9.アカアシガメ
(1) 分類、品種
アカアシガメ(Geochelone carbonaria)はリクガメ科のカメで、中央アメリカ南部から南アメリカに分布しています。
(2) 形態、生理、習性
細長いドーム状の甲羅と、手足の鮮やかな紅色の模様が特徴です。大きさは50pに達し、家庭で飼育するカメとしては明らかに巨大です。類似の種類にキアシガメがいますが、こちらは80pを超えるためもはや動物園動物と考えるべきでしょう。

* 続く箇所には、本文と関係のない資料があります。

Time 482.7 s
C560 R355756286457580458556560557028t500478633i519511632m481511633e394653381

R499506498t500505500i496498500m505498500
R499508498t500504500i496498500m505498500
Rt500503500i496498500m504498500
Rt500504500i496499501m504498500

熱帯雨林の林床を徘徊し、野草や落下した果物、きのこ類、動物の死体などを食べているため、植物メインの雑食性といわれています。雨季と乾季はあるものの、通年、湿度の高い環境で生活していると考えてよいでしょう。日のあたらない林床で暮らすせいか、隠遁性が強いですが、日光浴も必要とします。寿命は野生で13年8ヵ月という記録があります。
(3) 飼育上必要な設備と機材
広い場所で、高温(30℃前後。最低25℃)と適度な湿度を保ち、絶えず綺麗な温水に浸かることができる環境を用意します。暗い場所を用意し、隠れられるようにし、開けた場所にはHIDランプを照射し木漏れ日を演出します。おそらくホシガメと同様に、部屋ごと保温して最低温度を確保するのがよいでしょう。季節の変わり目の低温であっけなく命を落とすことがあります。

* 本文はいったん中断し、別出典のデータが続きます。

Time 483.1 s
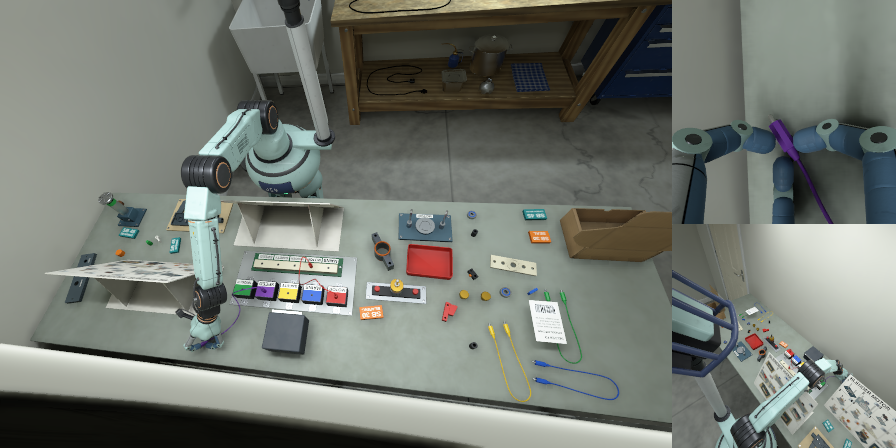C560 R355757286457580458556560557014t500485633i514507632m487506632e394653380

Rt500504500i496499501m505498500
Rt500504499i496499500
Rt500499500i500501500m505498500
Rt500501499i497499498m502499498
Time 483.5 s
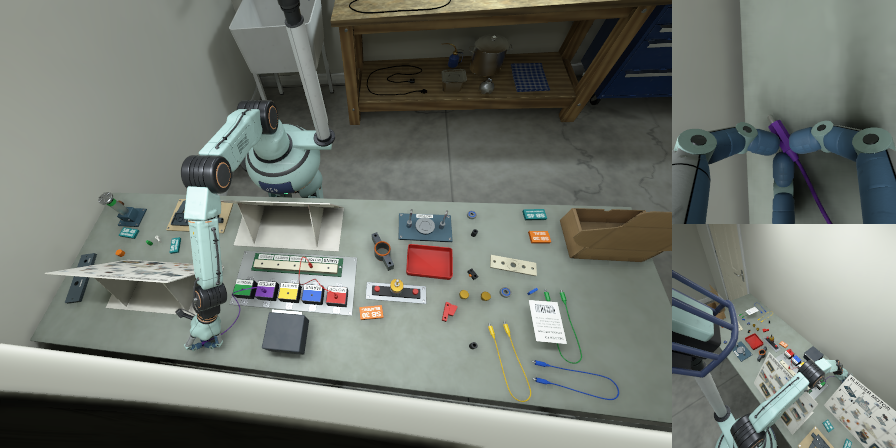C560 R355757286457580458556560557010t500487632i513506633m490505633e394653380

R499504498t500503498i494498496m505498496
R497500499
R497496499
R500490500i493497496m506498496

保湿性の高い床材として赤玉土やヤシガラなどが推奨されますが、室内で衛生的に飼育するにはとうてい管理しきれるものではありません。土の上で飼育することを考える場合は、農業用温室に観葉植物を植え、熱帯植物園のようにして、そこで放し飼いにするような施設が必要でしょう。
(4) 飼い方のポイントと注意点
餌は野菜や野草を中心に、果物類も添加します。果物は他のカメでは偏食に陥るうえに餌として適さないものですが、アカアシガメでは、積極的にメニューに加えてよいようです。ただし、あまり多くを占めないように与えます。そのほか、動物性の餌として、ピンクマウスやドッグフード、精肉類、九官鳥の餌なども与えます。これも多給による害をいつも考えながら与えましょう。
(5) 健康と安全の管理
繁殖個体が流通のメインを占めるめずらしいリクガメですが、依然として野生個体も多くみられますので、入手時の管理が重要です。まず駆虫をすること。適切な環境で十分水を与えて腎臓機能を保護します。

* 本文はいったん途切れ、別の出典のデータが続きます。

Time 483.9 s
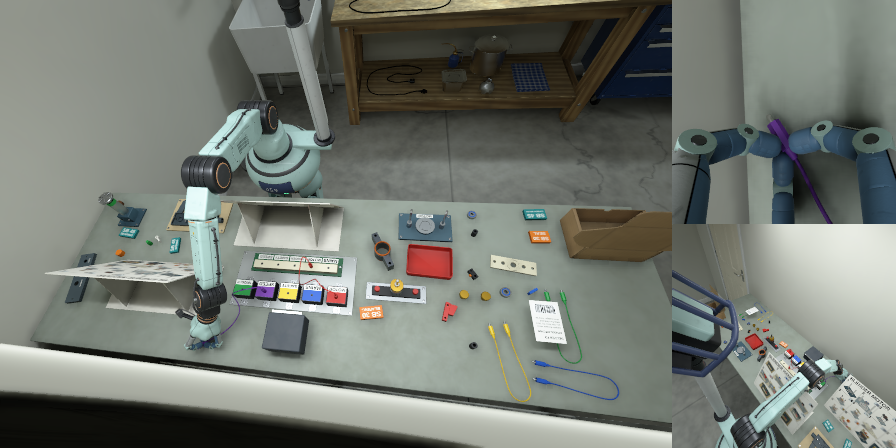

また、ヘルペスウィルスのキャリアとして知られていますので、発症なく家に持ち込まれ、他のカメに感染する危険性もあります。購入した店で売られている他のカメ、たとえば発症しやすいホルスフィールドリクガメなどに異常がみられないか確認しましょう。もし異常があるカメが他にいた場合、ペットショップ内で感染し、キャリアとなっている可能性は否定できません。